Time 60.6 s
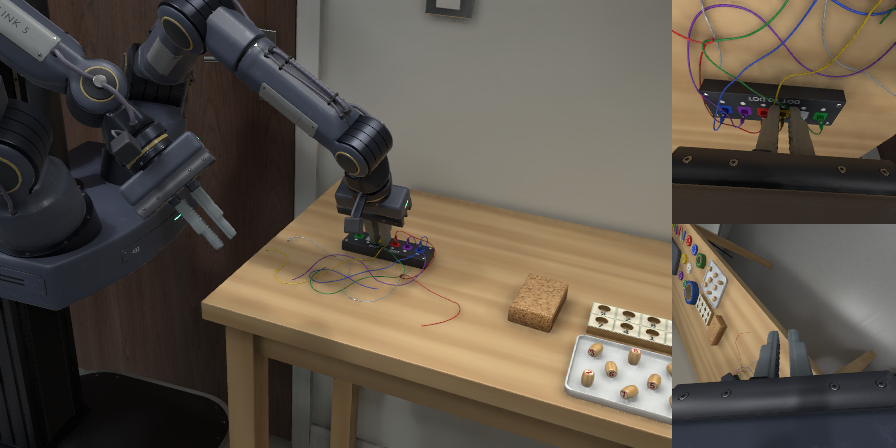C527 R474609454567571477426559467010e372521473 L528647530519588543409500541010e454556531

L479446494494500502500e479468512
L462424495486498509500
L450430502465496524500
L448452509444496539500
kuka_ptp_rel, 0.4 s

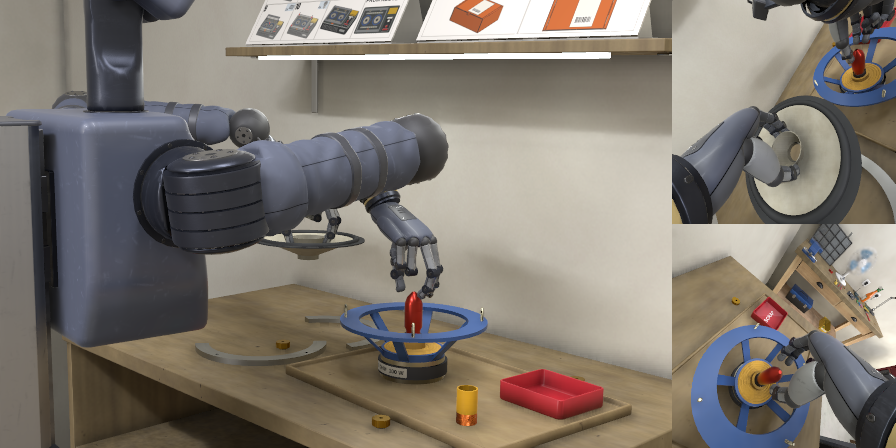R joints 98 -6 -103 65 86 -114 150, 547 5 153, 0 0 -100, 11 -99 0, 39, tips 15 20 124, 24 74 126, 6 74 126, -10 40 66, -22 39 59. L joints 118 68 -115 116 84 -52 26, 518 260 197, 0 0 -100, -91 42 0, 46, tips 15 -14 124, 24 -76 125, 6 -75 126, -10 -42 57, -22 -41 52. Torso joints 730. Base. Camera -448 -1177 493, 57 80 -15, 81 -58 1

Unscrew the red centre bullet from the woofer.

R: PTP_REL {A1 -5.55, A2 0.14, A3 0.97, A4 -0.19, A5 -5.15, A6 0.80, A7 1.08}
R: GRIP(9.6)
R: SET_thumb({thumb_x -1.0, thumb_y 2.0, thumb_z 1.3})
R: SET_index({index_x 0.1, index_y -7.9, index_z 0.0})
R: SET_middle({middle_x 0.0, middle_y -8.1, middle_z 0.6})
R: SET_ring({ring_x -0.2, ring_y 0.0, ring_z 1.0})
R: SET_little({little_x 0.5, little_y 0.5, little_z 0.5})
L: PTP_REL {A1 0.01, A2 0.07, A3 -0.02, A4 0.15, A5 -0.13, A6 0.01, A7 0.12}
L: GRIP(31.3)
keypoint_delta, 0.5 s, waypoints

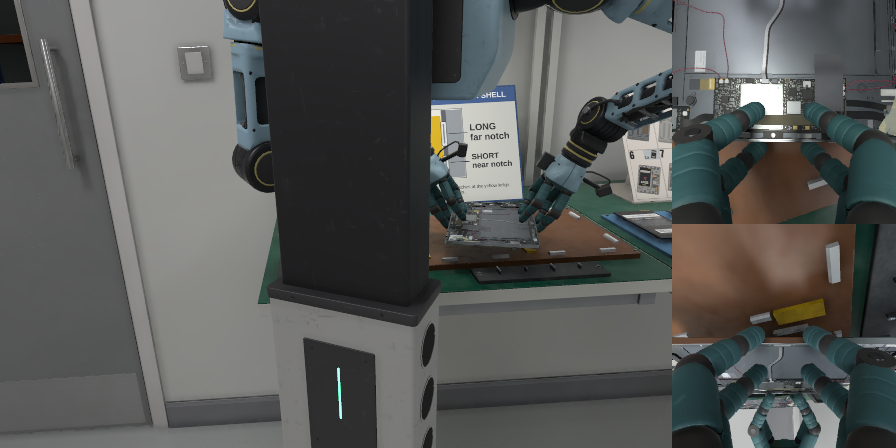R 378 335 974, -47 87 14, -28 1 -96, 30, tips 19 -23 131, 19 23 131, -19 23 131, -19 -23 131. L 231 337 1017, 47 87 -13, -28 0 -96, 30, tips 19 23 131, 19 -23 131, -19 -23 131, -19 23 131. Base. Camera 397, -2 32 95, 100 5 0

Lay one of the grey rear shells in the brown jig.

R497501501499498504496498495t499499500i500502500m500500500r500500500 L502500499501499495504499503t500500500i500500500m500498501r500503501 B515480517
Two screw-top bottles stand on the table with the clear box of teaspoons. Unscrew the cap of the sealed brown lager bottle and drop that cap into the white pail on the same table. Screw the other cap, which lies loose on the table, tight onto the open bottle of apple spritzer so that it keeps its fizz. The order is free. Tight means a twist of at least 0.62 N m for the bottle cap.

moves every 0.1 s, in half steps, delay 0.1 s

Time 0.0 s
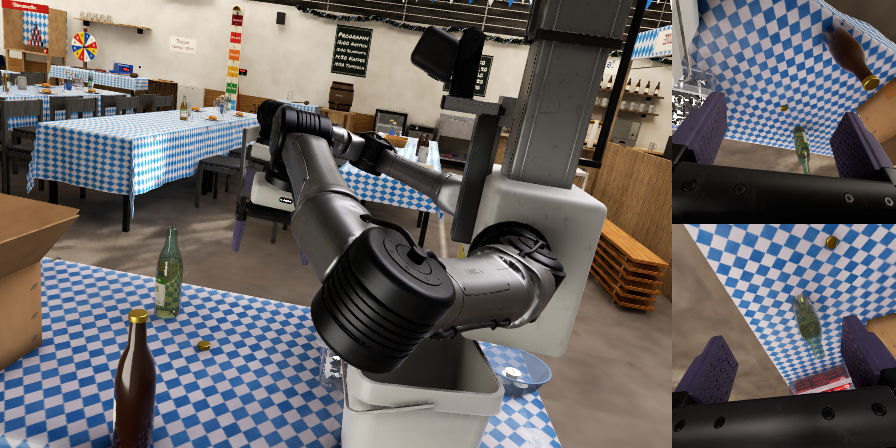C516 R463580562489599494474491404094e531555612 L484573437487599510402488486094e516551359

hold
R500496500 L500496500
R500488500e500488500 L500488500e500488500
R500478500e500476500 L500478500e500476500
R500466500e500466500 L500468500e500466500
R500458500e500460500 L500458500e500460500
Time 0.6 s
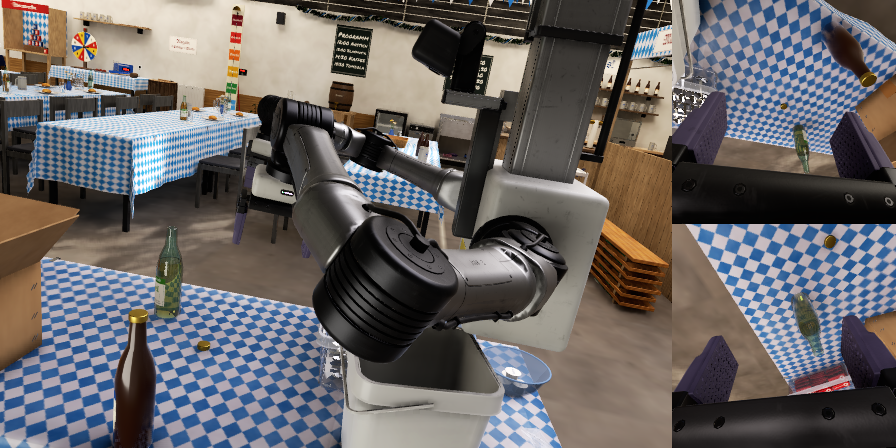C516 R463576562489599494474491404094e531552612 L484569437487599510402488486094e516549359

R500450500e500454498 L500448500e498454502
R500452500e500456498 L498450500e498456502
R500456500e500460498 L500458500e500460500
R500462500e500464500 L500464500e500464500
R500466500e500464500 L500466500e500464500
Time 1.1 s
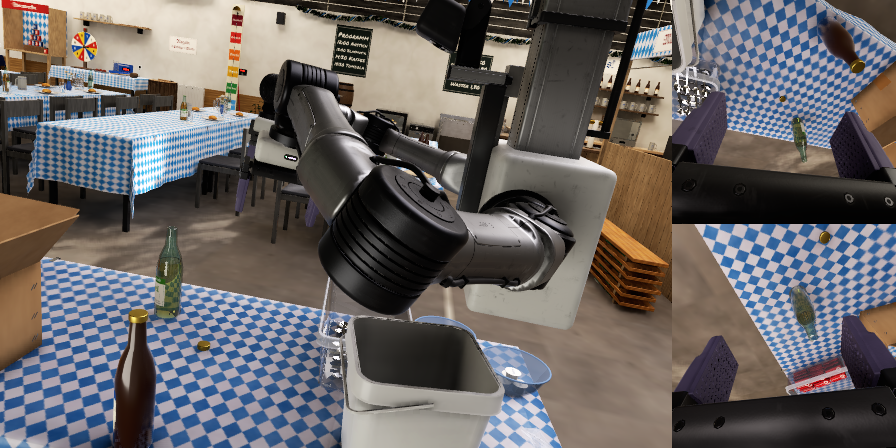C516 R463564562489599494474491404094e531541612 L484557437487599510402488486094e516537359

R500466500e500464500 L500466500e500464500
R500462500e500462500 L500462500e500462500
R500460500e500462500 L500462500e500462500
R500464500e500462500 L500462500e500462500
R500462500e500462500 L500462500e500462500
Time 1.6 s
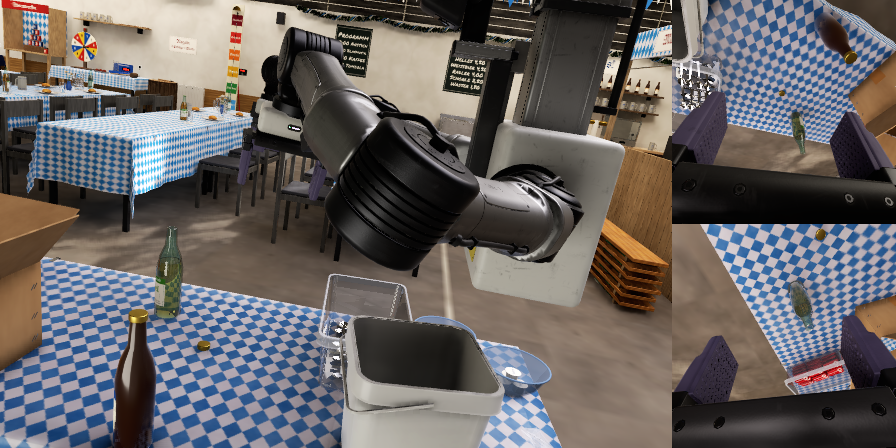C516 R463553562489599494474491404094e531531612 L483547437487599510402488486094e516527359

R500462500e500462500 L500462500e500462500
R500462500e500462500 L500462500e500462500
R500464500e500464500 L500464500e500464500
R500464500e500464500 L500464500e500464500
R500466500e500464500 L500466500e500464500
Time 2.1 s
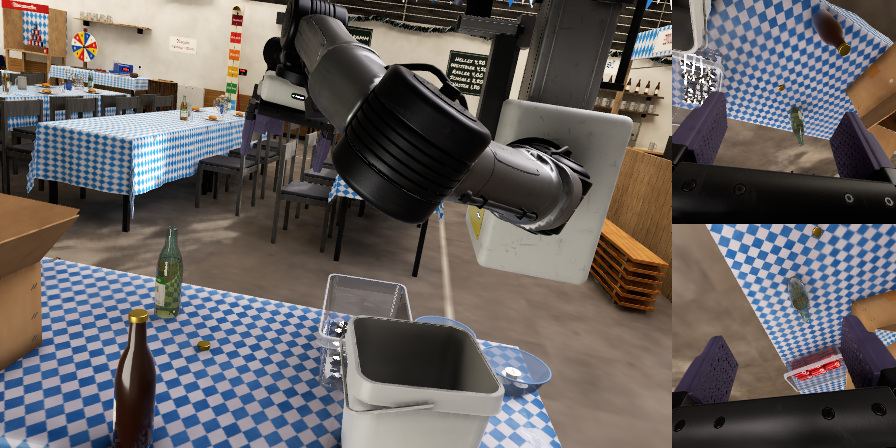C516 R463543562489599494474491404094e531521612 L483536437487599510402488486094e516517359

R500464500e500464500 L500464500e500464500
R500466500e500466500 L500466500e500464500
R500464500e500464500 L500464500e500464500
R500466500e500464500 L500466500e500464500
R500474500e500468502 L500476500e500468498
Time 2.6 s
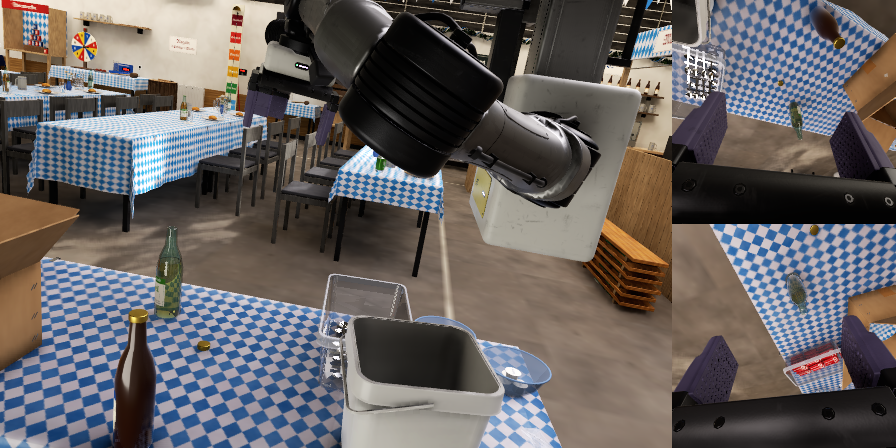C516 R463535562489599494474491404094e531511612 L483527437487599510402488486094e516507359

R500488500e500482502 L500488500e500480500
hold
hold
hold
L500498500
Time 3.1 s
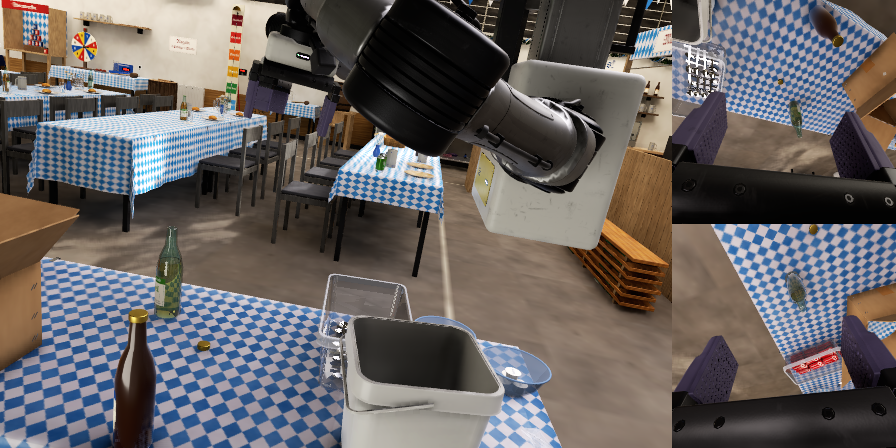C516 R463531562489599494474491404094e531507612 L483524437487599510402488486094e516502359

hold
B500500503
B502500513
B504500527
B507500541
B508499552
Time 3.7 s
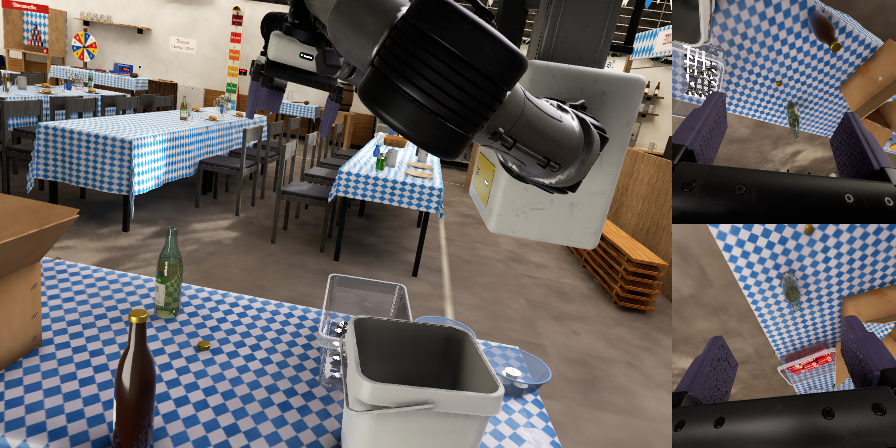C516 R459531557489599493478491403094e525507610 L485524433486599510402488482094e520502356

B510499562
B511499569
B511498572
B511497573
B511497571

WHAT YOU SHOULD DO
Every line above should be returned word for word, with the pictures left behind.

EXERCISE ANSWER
Time 60.6 s
C527 R474609454567571477426559467010e372521473 L528647530519588543409500541010e454556531

L479446494494500502500e479468512
L462424495486498509500
L450430502465496524500
L448452509444496539500
kuka_ptp_rel, 0.4 s

R joints 98 -6 -103 65 86 -114 150, 547 5 153, 0 0 -100, 11 -99 0, 39, tips 15 20 124, 24 74 126, 6 74 126, -10 40 66, -22 39 59. L joints 118 68 -115 116 84 -52 26, 518 260 197, 0 0 -100, -91 42 0, 46, tips 15 -14 124, 24 -76 125, 6 -75 126, -10 -42 57, -22 -41 52. Torso joints 730. Base. Camera -448 -1177 493, 57 80 -15, 81 -58 1

Unscrew the red centre bullet from the woofer.

R: PTP_REL {A1 -5.55, A2 0.14, A3 0.97, A4 -0.19, A5 -5.15, A6 0.80, A7 1.08}
R: GRIP(9.6)
R: SET_thumb({thumb_x -1.0, thumb_y 2.0, thumb_z 1.3})
R: SET_index({index_x 0.1, index_y -7.9, index_z 0.0})
R: SET_middle({middle_x 0.0, middle_y -8.1, middle_z 0.6})
R: SET_ring({ring_x -0.2, ring_y 0.0, ring_z 1.0})
R: SET_little({little_x 0.5, little_y 0.5, little_z 0.5})
L: PTP_REL {A1 0.01, A2 0.07, A3 -0.02, A4 0.15, A5 -0.13, A6 0.01, A7 0.12}
L: GRIP(31.3)
keypoint_delta, 0.5 s, waypoints

R 378 335 974, -47 87 14, -28 1 -96, 30, tips 19 -23 131, 19 23 131, -19 23 131, -19 -23 131. L 231 337 1017, 47 87 -13, -28 0 -96, 30, tips 19 23 131, 19 -23 131, -19 -23 131, -19 23 131. Base. Camera 397, -2 32 95, 100 5 0

Lay one of the grey rear shells in the brown jig.

R497501501499498504496498495t499499500i500502500m500500500r500500500 L502500499501499495504499503t500500500i500500500m500498501r500503501 B515480517
Two screw-top bottles stand on the table with the clear box of teaspoons. Unscrew the cap of the sealed brown lager bottle and drop that cap into the white pail on the same table. Screw the other cap, which lies loose on the table, tight onto the open bottle of apple spritzer so that it keeps its fizz. The order is free. Tight means a twist of at least 0.62 N m for the bottle cap.

moves every 0.1 s, in half steps, delay 0.1 s

Time 0.0 s
C516 R463580562489599494474491404094e531555612 L484573437487599510402488486094e516551359

hold
R500496500 L500496500
R500488500e500488500 L500488500e500488500
R500478500e500476500 L500478500e500476500
R500466500e500466500 L500468500e500466500
R500458500e500460500 L500458500e500460500
Time 0.6 s
C516 R463576562489599494474491404094e531552612 L484569437487599510402488486094e516549359

R500450500e500454498 L500448500e498454502
R500452500e500456498 L498450500e498456502
R500456500e500460498 L500458500e500460500
R500462500e500464500 L500464500e500464500
R500466500e500464500 L500466500e500464500
Time 1.1 s
C516 R463564562489599494474491404094e531541612 L484557437487599510402488486094e516537359

R500466500e500464500 L500466500e500464500
R500462500e500462500 L500462500e500462500
R500460500e500462500 L500462500e500462500
R500464500e500462500 L500462500e500462500
R500462500e500462500 L500462500e500462500
Time 1.6 s
C516 R463553562489599494474491404094e531531612 L483547437487599510402488486094e516527359

R500462500e500462500 L500462500e500462500
R500462500e500462500 L500462500e500462500
R500464500e500464500 L500464500e500464500
R500464500e500464500 L500464500e500464500
R500466500e500464500 L500466500e500464500
Time 2.1 s
C516 R463543562489599494474491404094e531521612 L483536437487599510402488486094e516517359

R500464500e500464500 L500464500e500464500
R500466500e500466500 L500466500e500464500
R500464500e500464500 L500464500e500464500
R500466500e500464500 L500466500e500464500
R500474500e500468502 L500476500e500468498
Time 2.6 s
C516 R463535562489599494474491404094e531511612 L483527437487599510402488486094e516507359

R500488500e500482502 L500488500e500480500
hold
hold
hold
L500498500
Time 3.1 s
C516 R463531562489599494474491404094e531507612 L483524437487599510402488486094e516502359

hold
B500500503
B502500513
B504500527
B507500541
B508499552
Time 3.7 s
C516 R459531557489599493478491403094e525507610 L485524433486599510402488482094e520502356

B510499562
B511499569
B511498572
B511497573
B511497571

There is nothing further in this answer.